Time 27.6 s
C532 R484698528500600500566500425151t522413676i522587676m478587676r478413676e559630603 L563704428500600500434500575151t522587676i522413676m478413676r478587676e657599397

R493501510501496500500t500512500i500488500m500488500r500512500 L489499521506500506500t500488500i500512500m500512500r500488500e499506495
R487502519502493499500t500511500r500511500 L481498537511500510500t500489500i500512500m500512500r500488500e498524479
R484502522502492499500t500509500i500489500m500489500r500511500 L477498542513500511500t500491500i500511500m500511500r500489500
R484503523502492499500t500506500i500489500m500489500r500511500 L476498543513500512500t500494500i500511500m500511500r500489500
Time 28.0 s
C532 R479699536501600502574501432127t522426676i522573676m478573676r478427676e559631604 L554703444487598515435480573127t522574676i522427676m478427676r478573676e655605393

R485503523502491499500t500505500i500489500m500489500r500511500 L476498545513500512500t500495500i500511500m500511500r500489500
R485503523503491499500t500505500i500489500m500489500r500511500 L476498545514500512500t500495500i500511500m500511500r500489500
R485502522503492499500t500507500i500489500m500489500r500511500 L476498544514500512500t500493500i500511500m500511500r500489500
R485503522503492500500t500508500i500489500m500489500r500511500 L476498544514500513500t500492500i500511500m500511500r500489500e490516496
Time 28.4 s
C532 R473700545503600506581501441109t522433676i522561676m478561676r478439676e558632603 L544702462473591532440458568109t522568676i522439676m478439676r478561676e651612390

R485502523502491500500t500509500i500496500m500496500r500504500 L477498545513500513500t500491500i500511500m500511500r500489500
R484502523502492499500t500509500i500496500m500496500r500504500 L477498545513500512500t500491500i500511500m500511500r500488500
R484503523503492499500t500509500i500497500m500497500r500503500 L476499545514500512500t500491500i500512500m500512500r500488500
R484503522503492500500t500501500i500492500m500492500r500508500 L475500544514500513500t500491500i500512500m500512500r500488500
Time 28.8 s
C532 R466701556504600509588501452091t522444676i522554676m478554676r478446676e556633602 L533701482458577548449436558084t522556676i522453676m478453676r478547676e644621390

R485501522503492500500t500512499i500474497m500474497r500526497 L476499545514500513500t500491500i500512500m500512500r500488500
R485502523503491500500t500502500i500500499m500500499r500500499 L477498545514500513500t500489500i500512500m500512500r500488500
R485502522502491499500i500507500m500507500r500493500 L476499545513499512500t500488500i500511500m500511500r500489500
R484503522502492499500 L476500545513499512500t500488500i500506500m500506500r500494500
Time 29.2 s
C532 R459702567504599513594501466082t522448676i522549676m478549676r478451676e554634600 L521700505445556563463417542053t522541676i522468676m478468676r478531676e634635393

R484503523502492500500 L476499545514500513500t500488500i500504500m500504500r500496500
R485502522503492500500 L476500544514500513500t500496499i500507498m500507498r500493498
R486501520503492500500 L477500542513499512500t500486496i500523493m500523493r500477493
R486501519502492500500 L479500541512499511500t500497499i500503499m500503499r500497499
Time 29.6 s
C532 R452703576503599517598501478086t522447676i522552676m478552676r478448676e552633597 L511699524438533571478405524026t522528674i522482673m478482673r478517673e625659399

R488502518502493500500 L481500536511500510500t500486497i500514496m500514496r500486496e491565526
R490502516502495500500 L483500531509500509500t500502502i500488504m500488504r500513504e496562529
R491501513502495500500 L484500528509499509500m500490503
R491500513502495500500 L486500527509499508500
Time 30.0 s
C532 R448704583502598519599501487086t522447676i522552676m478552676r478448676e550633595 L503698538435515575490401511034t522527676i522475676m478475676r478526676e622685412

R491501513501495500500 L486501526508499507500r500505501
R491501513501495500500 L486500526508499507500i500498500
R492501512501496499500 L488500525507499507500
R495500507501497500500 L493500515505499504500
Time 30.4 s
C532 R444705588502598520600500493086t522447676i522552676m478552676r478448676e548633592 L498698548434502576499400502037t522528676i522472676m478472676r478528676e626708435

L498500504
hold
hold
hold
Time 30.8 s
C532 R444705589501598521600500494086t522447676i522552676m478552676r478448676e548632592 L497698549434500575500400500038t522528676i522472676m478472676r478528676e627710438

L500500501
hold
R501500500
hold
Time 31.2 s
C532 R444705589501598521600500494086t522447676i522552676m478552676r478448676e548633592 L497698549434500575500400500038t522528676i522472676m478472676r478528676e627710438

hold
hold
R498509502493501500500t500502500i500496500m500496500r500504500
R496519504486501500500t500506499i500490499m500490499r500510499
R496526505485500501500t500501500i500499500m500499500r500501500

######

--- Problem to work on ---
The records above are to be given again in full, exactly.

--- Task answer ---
Time 27.6 s
C532 R484698528500600500566500425151t522413676i522587676m478587676r478413676e559630603 L563704428500600500434500575151t522587676i522413676m478413676r478587676e657599397

R493501510501496500500t500512500i500488500m500488500r500512500 L489499521506500506500t500488500i500512500m500512500r500488500e499506495
R487502519502493499500t500511500r500511500 L481498537511500510500t500489500i500512500m500512500r500488500e498524479
R484502522502492499500t500509500i500489500m500489500r500511500 L477498542513500511500t500491500i500511500m500511500r500489500
R484503523502492499500t500506500i500489500m500489500r500511500 L476498543513500512500t500494500i500511500m500511500r500489500
Time 28.0 s
C532 R479699536501600502574501432127t522426676i522573676m478573676r478427676e559631604 L554703444487598515435480573127t522574676i522427676m478427676r478573676e655605393

R485503523502491499500t500505500i500489500m500489500r500511500 L476498545513500512500t500495500i500511500m500511500r500489500
R485503523503491499500t500505500i500489500m500489500r500511500 L476498545514500512500t500495500i500511500m500511500r500489500
R485502522503492499500t500507500i500489500m500489500r500511500 L476498544514500512500t500493500i500511500m500511500r500489500
R485503522503492500500t500508500i500489500m500489500r500511500 L476498544514500513500t500492500i500511500m500511500r500489500e490516496
Time 28.4 s
C532 R473700545503600506581501441109t522433676i522561676m478561676r478439676e558632603 L544702462473591532440458568109t522568676i522439676m478439676r478561676e651612390

R485502523502491500500t500509500i500496500m500496500r500504500 L477498545513500513500t500491500i500511500m500511500r500489500
R484502523502492499500t500509500i500496500m500496500r500504500 L477498545513500512500t500491500i500511500m500511500r500488500
R484503523503492499500t500509500i500497500m500497500r500503500 L476499545514500512500t500491500i500512500m500512500r500488500
R484503522503492500500t500501500i500492500m500492500r500508500 L475500544514500513500t500491500i500512500m500512500r500488500
Time 28.8 s
C532 R466701556504600509588501452091t522444676i522554676m478554676r478446676e556633602 L533701482458577548449436558084t522556676i522453676m478453676r478547676e644621390

R485501522503492500500t500512499i500474497m500474497r500526497 L476499545514500513500t500491500i500512500m500512500r500488500
R485502523503491500500t500502500i500500499m500500499r500500499 L477498545514500513500t500489500i500512500m500512500r500488500
R485502522502491499500i500507500m500507500r500493500 L476499545513499512500t500488500i500511500m500511500r500489500
R484503522502492499500 L476500545513499512500t500488500i500506500m500506500r500494500
Time 29.2 s
C532 R459702567504599513594501466082t522448676i522549676m478549676r478451676e554634600 L521700505445556563463417542053t522541676i522468676m478468676r478531676e634635393

R484503523502492500500 L476499545514500513500t500488500i500504500m500504500r500496500
R485502522503492500500 L476500544514500513500t500496499i500507498m500507498r500493498
R486501520503492500500 L477500542513499512500t500486496i500523493m500523493r500477493
R486501519502492500500 L479500541512499511500t500497499i500503499m500503499r500497499
Time 29.6 s
C532 R452703576503599517598501478086t522447676i522552676m478552676r478448676e552633597 L511699524438533571478405524026t522528674i522482673m478482673r478517673e625659399

R488502518502493500500 L481500536511500510500t500486497i500514496m500514496r500486496e491565526
R490502516502495500500 L483500531509500509500t500502502i500488504m500488504r500513504e496562529
R491501513502495500500 L484500528509499509500m500490503
R491500513502495500500 L486500527509499508500
Time 30.0 s
C532 R448704583502598519599501487086t522447676i522552676m478552676r478448676e550633595 L503698538435515575490401511034t522527676i522475676m478475676r478526676e622685412

R491501513501495500500 L486501526508499507500r500505501
R491501513501495500500 L486500526508499507500i500498500
R492501512501496499500 L488500525507499507500
R495500507501497500500 L493500515505499504500
Time 30.4 s
C532 R444705588502598520600500493086t522447676i522552676m478552676r478448676e548633592 L498698548434502576499400502037t522528676i522472676m478472676r478528676e626708435

L498500504
hold
hold
hold
Time 30.8 s
C532 R444705589501598521600500494086t522447676i522552676m478552676r478448676e548632592 L497698549434500575500400500038t522528676i522472676m478472676r478528676e627710438

L500500501
hold
R501500500
hold
Time 31.2 s
C532 R444705589501598521600500494086t522447676i522552676m478552676r478448676e548633592 L497698549434500575500400500038t522528676i522472676m478472676r478528676e627710438

hold
hold
R498509502493501500500t500502500i500496500m500496500r500504500
R496519504486501500500t500506499i500490499m500490499r500510499
R496526505485500501500t500501500i500499500m500499500r500501500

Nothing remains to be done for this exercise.